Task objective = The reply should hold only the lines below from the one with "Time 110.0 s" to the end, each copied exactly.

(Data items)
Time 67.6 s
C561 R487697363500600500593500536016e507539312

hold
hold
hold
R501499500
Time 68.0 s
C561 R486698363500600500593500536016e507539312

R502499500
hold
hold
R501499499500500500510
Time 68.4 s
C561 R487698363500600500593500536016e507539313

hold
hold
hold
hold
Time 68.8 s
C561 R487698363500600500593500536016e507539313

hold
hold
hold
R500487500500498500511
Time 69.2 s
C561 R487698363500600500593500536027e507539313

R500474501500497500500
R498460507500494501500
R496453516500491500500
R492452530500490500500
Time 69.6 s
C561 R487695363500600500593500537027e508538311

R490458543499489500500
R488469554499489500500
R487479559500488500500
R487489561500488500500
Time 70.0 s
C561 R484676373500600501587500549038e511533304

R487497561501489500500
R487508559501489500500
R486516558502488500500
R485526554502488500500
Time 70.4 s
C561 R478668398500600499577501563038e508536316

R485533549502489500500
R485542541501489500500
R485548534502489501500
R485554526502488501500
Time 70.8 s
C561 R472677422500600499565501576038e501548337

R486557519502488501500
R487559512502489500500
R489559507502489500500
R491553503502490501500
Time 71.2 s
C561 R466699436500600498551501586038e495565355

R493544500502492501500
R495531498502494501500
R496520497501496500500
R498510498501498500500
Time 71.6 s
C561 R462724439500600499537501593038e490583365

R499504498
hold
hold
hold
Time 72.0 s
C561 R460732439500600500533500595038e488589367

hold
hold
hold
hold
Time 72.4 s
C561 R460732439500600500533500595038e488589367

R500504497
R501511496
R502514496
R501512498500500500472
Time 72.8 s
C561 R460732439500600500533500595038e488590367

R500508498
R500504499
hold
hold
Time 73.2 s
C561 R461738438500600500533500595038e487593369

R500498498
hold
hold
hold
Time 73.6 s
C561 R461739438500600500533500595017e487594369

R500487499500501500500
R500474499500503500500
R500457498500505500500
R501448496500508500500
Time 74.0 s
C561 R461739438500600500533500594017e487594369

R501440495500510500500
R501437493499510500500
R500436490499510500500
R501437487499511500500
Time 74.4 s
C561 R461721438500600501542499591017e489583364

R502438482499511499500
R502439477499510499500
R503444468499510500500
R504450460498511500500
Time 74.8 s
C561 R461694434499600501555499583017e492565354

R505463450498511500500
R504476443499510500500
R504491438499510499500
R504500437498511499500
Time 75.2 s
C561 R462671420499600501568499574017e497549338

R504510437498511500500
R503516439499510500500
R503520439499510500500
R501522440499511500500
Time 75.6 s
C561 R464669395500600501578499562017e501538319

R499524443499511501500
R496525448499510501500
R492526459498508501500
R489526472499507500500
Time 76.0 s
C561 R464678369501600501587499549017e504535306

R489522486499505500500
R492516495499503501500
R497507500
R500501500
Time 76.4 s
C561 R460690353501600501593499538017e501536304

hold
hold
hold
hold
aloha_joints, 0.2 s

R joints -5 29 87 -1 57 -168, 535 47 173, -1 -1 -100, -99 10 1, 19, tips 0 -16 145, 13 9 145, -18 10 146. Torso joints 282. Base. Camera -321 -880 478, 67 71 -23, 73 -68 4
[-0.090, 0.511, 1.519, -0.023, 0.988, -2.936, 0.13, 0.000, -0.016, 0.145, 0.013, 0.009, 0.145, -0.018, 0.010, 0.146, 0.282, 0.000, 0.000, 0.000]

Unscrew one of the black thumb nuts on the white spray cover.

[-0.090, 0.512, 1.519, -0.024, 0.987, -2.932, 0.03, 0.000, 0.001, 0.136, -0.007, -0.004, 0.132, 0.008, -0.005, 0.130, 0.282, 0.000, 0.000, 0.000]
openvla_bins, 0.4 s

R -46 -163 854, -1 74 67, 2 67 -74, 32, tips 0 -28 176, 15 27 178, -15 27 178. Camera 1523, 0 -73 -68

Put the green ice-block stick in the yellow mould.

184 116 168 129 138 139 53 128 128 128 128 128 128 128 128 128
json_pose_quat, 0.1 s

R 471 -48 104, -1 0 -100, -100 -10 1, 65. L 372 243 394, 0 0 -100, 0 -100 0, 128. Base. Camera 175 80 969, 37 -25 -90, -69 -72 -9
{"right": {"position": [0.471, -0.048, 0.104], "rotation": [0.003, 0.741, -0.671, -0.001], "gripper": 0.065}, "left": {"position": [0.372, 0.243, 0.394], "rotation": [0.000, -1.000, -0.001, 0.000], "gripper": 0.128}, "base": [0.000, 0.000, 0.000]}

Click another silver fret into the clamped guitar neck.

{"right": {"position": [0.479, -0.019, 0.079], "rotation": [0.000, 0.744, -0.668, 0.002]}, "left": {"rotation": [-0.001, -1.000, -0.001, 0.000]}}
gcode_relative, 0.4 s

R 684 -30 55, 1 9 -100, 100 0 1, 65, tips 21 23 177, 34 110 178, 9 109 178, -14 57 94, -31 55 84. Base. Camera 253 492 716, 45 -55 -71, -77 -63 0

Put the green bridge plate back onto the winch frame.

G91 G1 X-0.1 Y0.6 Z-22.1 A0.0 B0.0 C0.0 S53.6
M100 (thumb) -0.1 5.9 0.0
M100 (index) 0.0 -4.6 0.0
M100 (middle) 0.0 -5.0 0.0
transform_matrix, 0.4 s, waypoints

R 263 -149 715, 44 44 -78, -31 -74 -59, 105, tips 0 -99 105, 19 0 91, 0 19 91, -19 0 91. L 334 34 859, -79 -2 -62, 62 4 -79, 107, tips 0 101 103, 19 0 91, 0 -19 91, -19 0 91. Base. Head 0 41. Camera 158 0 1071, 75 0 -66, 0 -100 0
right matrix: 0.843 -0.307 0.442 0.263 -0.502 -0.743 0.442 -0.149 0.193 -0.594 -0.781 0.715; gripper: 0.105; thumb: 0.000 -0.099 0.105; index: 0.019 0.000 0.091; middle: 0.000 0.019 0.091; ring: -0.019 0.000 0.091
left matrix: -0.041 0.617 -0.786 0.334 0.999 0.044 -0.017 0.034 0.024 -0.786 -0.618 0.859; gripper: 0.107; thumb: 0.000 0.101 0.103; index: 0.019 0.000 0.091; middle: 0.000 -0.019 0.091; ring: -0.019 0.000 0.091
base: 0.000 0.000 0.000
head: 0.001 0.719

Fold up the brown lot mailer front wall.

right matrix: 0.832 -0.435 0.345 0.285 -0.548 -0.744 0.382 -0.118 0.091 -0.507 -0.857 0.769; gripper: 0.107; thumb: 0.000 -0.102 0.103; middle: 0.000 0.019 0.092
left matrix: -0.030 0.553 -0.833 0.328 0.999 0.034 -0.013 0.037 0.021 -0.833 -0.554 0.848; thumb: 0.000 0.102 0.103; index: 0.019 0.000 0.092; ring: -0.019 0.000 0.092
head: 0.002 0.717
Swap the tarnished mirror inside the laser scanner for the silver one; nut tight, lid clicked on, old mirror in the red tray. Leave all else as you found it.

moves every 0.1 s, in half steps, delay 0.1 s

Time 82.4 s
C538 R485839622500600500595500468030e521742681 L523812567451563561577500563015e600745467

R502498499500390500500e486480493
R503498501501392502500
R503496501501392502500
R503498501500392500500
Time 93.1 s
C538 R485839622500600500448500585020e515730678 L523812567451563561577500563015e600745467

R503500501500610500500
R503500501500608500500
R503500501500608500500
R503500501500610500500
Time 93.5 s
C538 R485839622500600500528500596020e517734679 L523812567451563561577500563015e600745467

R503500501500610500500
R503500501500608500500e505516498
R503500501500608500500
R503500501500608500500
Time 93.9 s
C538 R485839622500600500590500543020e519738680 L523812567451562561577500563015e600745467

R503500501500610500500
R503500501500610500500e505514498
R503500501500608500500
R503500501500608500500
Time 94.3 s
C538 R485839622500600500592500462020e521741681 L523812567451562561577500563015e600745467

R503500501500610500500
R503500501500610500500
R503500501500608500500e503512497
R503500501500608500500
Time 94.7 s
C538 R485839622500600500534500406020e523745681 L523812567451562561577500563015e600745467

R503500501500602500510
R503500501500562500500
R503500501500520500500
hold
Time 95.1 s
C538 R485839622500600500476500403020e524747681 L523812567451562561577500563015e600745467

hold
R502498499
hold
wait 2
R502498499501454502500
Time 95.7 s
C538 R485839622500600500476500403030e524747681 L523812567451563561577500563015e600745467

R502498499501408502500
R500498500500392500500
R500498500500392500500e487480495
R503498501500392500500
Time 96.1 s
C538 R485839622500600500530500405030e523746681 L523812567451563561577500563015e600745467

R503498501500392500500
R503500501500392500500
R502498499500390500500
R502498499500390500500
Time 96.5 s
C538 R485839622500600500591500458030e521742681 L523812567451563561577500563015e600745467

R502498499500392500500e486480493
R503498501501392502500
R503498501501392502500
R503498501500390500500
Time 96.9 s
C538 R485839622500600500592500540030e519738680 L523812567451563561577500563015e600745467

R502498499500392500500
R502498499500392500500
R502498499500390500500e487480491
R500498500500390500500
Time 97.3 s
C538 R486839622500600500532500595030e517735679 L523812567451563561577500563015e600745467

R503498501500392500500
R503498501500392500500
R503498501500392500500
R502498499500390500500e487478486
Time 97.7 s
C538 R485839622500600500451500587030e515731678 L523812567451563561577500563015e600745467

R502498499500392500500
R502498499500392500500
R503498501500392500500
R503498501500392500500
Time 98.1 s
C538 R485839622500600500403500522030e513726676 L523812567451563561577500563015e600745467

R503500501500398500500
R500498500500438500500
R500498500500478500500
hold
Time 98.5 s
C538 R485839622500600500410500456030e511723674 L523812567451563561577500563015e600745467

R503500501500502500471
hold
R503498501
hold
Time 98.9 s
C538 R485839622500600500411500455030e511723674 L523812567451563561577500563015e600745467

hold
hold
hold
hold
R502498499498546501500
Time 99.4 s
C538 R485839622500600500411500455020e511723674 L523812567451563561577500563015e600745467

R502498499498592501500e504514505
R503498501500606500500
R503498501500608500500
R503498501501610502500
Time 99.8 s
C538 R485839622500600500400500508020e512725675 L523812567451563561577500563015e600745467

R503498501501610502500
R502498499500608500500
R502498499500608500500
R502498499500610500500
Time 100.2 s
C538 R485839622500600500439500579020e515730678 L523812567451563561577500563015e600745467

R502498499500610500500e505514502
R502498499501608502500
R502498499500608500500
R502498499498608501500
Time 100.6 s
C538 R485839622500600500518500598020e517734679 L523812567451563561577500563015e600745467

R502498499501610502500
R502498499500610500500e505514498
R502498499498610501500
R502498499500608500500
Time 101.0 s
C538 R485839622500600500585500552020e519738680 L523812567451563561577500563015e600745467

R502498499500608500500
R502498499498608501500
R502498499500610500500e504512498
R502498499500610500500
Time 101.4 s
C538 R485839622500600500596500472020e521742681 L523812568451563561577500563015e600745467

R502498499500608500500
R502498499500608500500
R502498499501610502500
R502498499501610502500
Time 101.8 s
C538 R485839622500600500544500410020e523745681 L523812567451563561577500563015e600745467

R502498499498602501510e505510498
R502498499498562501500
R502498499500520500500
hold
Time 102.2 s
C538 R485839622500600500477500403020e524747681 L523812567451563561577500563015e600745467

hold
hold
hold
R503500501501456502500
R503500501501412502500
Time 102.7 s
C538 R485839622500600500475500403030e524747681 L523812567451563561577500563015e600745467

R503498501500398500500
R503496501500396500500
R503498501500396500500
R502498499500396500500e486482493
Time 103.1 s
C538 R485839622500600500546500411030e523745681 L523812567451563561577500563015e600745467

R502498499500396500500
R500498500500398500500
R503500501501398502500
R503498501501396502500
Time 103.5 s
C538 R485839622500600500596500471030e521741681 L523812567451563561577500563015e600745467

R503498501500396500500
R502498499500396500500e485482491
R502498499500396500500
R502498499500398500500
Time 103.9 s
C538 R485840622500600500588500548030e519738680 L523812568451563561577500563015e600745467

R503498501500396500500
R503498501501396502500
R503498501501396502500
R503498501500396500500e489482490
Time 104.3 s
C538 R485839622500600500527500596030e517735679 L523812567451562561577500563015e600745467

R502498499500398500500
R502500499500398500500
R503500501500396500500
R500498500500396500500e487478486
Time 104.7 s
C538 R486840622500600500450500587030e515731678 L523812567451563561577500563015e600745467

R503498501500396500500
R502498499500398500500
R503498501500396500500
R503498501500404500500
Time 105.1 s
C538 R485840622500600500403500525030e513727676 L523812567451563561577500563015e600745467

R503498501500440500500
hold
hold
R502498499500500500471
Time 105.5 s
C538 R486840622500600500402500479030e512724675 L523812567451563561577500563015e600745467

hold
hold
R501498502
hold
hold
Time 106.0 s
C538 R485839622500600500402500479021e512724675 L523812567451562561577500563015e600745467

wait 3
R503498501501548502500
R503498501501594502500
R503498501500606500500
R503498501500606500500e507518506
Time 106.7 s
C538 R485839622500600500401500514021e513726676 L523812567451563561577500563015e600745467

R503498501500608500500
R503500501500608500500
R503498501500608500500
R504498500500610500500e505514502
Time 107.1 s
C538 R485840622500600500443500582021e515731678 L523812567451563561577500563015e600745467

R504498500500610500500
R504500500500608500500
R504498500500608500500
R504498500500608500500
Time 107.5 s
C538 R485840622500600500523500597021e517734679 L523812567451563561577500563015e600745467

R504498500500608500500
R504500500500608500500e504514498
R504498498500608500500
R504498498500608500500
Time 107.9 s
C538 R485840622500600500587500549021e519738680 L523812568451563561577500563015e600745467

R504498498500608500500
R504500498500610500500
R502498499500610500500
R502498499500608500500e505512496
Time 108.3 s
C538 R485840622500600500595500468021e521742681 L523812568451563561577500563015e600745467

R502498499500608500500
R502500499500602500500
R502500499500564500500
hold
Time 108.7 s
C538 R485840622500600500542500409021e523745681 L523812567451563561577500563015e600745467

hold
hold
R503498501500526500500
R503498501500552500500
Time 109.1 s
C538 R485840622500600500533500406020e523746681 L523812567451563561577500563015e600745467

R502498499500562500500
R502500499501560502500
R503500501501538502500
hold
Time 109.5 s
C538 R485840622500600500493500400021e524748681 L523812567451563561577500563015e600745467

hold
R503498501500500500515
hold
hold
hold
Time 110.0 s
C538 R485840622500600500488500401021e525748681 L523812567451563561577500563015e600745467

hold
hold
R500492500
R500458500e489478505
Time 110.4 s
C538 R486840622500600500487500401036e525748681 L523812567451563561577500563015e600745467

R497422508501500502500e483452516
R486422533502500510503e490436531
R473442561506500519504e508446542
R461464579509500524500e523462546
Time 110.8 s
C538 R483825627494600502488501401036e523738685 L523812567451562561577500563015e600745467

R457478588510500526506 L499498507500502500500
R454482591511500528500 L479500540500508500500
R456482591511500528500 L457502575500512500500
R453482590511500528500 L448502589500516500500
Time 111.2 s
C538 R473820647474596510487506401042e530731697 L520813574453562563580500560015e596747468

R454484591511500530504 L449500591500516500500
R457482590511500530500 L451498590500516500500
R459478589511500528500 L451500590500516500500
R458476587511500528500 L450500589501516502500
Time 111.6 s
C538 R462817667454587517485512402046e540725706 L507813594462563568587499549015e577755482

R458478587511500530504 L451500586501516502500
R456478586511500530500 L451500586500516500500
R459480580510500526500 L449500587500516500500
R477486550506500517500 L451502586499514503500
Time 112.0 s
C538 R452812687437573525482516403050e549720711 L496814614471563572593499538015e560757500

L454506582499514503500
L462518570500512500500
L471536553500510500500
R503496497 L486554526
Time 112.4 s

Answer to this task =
Time 110.0 s
C538 R485840622500600500488500401021e525748681 L523812567451563561577500563015e600745467

hold
hold
R500492500
R500458500e489478505
Time 110.4 s
C538 R486840622500600500487500401036e525748681 L523812567451563561577500563015e600745467

R497422508501500502500e483452516
R486422533502500510503e490436531
R473442561506500519504e508446542
R461464579509500524500e523462546
Time 110.8 s
C538 R483825627494600502488501401036e523738685 L523812567451562561577500563015e600745467

R457478588510500526506 L499498507500502500500
R454482591511500528500 L479500540500508500500
R456482591511500528500 L457502575500512500500
R453482590511500528500 L448502589500516500500
Time 111.2 s
C538 R473820647474596510487506401042e530731697 L520813574453562563580500560015e596747468

R454484591511500530504 L449500591500516500500
R457482590511500530500 L451498590500516500500
R459478589511500528500 L451500590500516500500
R458476587511500528500 L450500589501516502500
Time 111.6 s
C538 R462817667454587517485512402046e540725706 L507813594462563568587499549015e577755482

R458478587511500530504 L451500586501516502500
R456478586511500530500 L451500586500516500500
R459480580510500526500 L449500587500516500500
R477486550506500517500 L451502586499514503500
Time 112.0 s
C538 R452812687437573525482516403050e549720711 L496814614471563572593499538015e560757500

L454506582499514503500
L462518570500512500500
L471536553500510500500
R503496497 L486554526
Time 112.4 s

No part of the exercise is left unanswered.